Yesterday, I got into an intense discussion with two of my classmates about the strategic justifications for my focus on the “luxury” segment. While my colleagues were making an argument for the limited market size demerits of luxury products, I tried to explain my thesis of luxury goods/services in a transactional framework. In the end, both sides came to similar conclusions. I’ll attempt to take you through the debate first from an abstract level.
If a customer asked me: “why do you consider your product/service a luxury?”, I’d say to them:
For the level of service/quality I provide, my customers are WILLING to FULLY APPRECIATE (pay for) my products and services.
Now, my statement might describe just about any product or service tier. However, I like to use it just as it is because it comfortably occupies the chasm of relativity that lies between the extremes of perceived and expected value. As is well known, luxury products, by their nature, do not propose to be the cheapest or the most accessible. Rather, they exude an awareness and confidence of the fact that they fulfill both the expressed (extrinsic) and unexpressed (intrinsic) needs of users. So, by my definition above, the phrase “fully appreciate”, reflects the typical price insensitivity customers have when it comes to premium goods.

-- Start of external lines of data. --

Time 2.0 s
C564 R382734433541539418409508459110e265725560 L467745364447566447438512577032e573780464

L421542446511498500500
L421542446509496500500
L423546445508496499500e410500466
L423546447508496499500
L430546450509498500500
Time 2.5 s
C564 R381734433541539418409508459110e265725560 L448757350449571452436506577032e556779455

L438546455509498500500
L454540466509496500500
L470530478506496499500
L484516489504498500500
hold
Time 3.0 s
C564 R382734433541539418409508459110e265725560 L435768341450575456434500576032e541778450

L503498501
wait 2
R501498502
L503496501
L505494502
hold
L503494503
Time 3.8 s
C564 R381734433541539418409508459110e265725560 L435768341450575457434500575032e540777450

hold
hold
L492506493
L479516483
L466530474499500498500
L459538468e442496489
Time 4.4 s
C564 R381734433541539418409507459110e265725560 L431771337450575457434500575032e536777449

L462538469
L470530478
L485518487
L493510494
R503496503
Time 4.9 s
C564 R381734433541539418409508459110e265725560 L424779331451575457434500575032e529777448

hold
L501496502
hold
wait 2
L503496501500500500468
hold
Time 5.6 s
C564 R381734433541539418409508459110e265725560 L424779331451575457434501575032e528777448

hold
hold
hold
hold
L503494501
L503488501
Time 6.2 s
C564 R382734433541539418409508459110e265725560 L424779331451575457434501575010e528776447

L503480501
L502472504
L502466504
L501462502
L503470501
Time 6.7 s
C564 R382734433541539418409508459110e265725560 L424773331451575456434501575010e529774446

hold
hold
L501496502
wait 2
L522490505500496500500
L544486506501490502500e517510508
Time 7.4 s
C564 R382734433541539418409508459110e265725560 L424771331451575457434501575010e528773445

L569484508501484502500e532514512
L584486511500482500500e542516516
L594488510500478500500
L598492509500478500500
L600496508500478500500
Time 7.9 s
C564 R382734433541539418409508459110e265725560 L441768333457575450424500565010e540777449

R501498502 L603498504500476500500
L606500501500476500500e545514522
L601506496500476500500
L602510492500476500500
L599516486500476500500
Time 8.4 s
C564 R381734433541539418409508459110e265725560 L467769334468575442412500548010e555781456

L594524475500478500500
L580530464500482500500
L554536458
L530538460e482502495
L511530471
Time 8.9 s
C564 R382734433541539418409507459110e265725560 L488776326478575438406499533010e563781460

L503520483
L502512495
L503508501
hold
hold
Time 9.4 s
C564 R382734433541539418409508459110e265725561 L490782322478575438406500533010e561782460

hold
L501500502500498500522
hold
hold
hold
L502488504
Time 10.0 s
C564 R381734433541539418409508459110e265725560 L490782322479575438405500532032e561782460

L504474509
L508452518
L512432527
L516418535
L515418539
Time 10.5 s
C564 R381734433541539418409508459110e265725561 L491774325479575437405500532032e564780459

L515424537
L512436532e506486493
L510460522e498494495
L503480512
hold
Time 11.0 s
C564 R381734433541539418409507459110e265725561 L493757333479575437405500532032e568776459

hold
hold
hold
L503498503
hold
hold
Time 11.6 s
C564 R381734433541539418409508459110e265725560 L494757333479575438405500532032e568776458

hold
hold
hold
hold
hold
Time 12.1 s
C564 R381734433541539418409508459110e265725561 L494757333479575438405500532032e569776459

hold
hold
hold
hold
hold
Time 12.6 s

I’m not saying the luxe purchasers don’t have their wits about them – every transaction they conduct is still based on fundamental economic principles like “getting value from what you pay for”. What I am saying is that compared to commoditized widgets, the perceived value of luxury goods allows manufacturers to charge premiums that can only be absorbed by those who truly understand the concepts of prestige, heritage, craftsmanship, and quality.